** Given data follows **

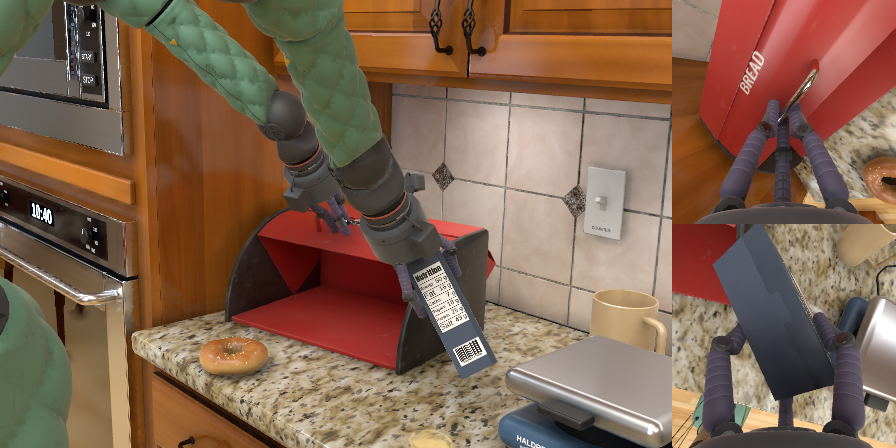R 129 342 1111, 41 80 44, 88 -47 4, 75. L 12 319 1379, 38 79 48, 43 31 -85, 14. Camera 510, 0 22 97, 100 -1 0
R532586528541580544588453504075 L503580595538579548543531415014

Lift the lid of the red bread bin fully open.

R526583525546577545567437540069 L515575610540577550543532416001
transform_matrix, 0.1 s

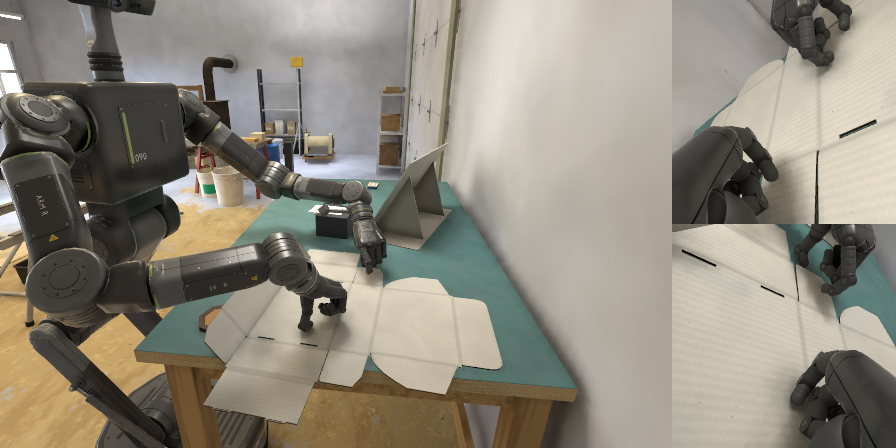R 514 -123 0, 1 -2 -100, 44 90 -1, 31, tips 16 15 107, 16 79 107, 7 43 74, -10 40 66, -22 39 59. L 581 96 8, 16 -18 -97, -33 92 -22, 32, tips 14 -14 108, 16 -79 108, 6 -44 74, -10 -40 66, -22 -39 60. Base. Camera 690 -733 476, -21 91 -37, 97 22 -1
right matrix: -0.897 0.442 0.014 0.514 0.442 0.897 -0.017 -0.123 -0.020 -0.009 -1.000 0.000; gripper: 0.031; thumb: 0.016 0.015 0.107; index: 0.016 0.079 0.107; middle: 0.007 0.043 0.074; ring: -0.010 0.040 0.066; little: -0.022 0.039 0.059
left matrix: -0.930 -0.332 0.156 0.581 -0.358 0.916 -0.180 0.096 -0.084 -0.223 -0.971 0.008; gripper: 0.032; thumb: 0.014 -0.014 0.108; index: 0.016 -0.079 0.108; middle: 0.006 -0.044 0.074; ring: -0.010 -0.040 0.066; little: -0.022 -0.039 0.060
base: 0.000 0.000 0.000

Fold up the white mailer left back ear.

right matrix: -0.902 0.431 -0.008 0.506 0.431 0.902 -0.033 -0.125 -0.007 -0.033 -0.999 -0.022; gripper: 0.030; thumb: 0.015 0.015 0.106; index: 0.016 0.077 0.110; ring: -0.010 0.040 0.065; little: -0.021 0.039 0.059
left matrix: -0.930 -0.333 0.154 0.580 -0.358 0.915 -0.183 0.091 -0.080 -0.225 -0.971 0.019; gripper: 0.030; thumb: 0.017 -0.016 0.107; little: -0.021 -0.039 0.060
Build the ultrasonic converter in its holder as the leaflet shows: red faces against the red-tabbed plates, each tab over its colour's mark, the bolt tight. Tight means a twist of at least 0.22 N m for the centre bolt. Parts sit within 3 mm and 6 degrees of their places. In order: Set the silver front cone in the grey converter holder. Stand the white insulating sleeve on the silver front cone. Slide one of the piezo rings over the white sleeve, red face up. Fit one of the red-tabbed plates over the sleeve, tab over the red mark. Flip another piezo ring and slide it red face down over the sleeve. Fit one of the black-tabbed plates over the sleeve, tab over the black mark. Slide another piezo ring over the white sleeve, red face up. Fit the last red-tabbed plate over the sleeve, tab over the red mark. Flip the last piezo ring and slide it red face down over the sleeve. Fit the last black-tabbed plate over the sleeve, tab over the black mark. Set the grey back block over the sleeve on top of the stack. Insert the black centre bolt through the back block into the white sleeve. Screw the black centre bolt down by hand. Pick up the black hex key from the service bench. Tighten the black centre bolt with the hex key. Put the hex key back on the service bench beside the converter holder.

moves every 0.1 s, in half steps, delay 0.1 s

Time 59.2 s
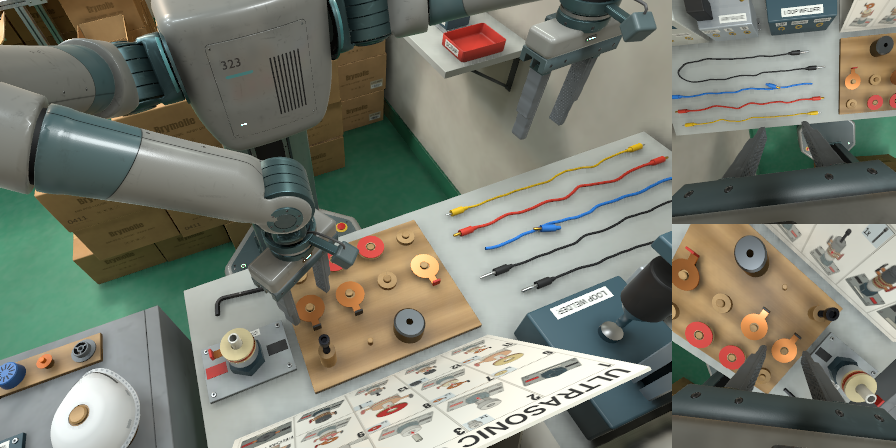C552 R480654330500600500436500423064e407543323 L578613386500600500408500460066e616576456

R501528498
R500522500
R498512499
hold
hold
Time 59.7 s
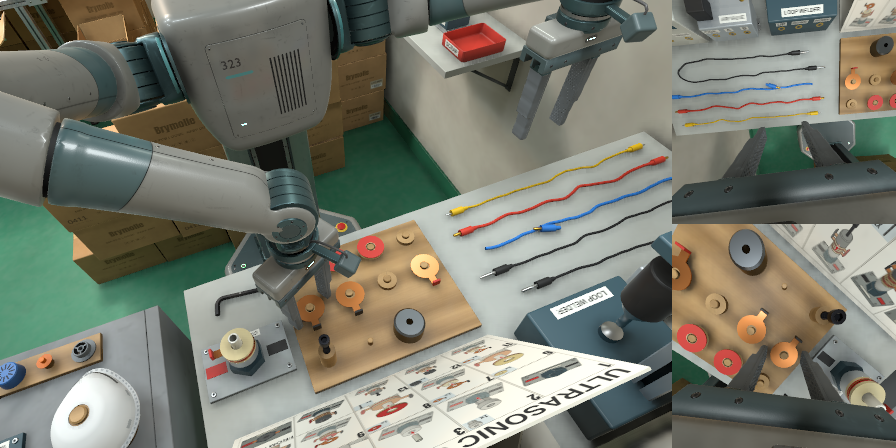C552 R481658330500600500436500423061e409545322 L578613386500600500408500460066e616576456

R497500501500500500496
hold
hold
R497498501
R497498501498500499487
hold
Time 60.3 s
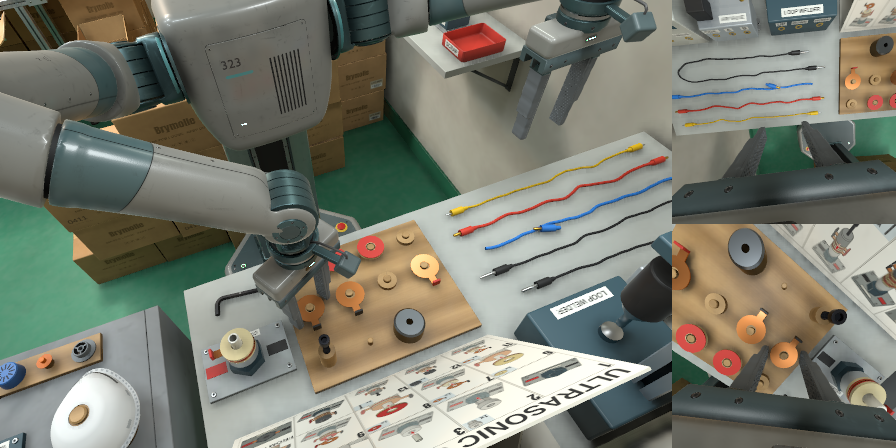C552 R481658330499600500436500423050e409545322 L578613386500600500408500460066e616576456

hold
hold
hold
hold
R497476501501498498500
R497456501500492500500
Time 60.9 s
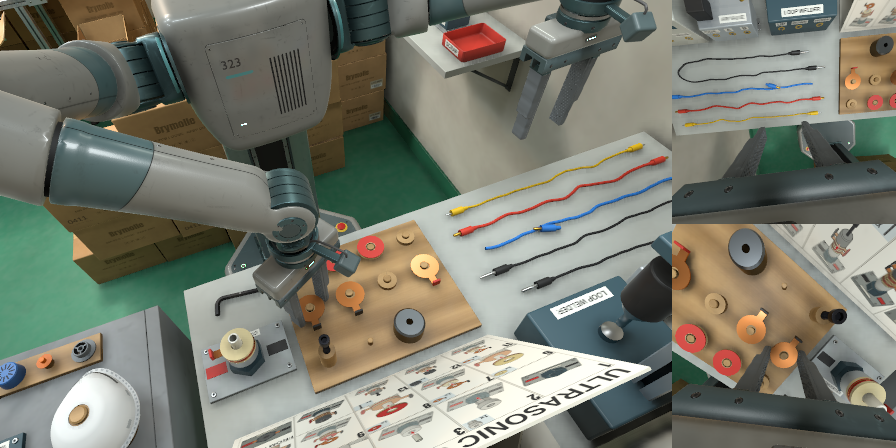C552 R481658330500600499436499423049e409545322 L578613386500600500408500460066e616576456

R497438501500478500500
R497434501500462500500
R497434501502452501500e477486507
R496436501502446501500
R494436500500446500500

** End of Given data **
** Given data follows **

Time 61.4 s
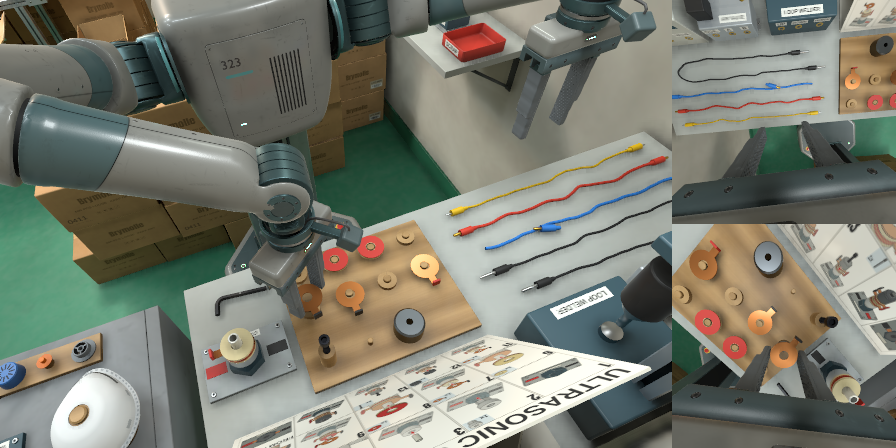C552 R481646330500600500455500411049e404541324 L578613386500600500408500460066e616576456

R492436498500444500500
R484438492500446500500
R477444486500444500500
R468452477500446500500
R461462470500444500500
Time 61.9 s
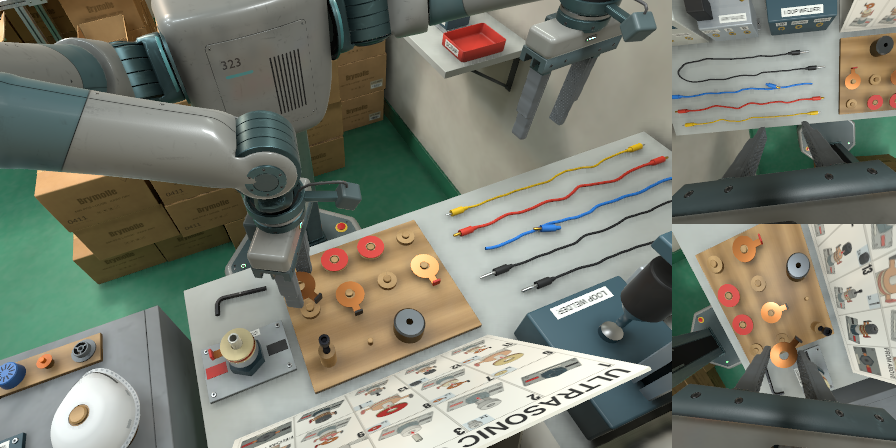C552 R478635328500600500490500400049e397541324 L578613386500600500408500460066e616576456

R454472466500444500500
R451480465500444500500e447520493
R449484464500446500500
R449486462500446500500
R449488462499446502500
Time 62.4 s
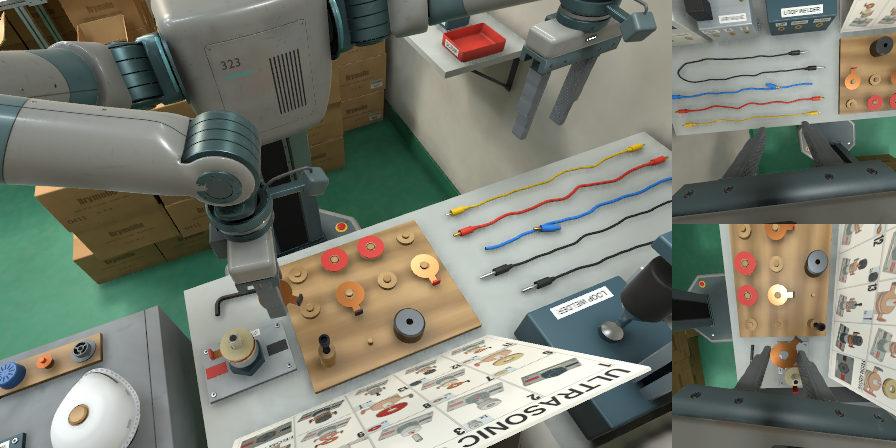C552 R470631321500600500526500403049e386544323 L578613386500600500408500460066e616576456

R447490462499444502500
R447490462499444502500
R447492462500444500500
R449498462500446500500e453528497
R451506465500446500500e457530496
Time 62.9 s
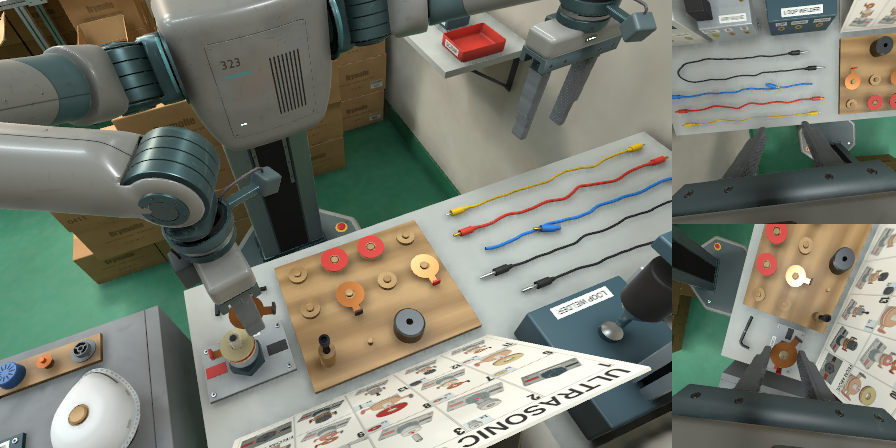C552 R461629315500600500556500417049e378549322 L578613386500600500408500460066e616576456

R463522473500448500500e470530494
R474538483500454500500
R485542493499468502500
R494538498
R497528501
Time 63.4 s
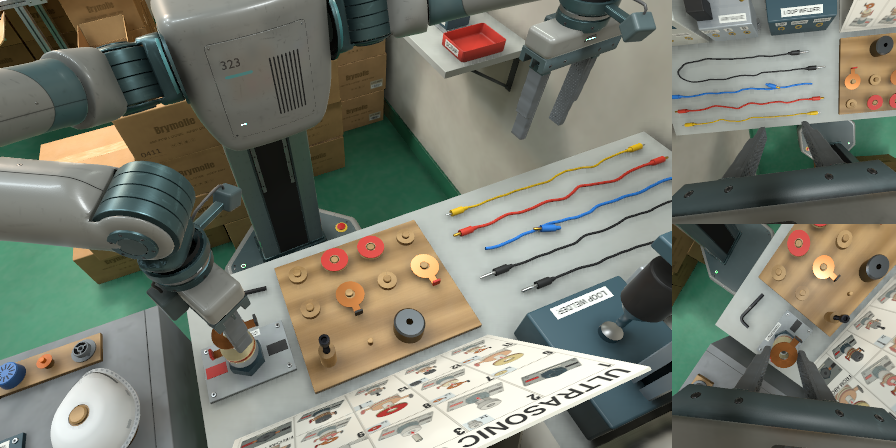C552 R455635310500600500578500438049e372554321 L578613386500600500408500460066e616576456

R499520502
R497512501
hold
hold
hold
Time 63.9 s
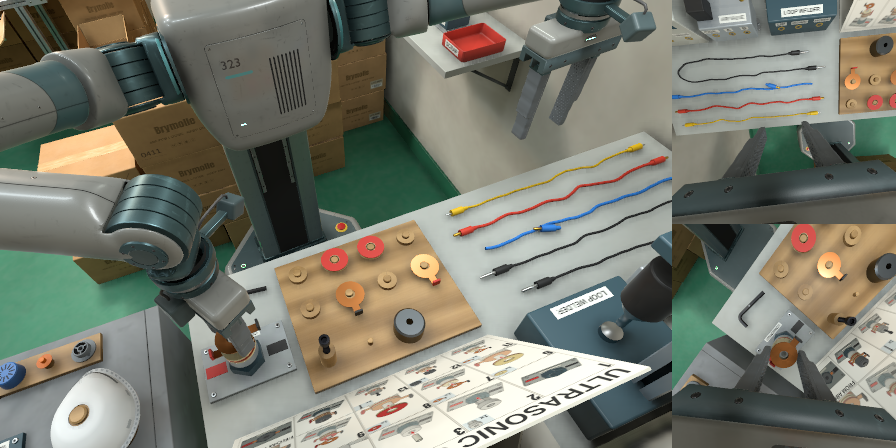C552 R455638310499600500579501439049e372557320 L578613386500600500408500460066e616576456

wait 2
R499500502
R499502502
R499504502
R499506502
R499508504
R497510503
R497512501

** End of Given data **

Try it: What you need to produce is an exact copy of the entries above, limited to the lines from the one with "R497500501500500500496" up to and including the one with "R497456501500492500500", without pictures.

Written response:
R497500501500500500496
hold
hold
R497498501
R497498501498500499487
hold
Time 60.3 s
C552 R481658330499600500436500423050e409545322 L578613386500600500408500460066e616576456

hold
hold
hold
hold
R497476501501498498500
R497456501500492500500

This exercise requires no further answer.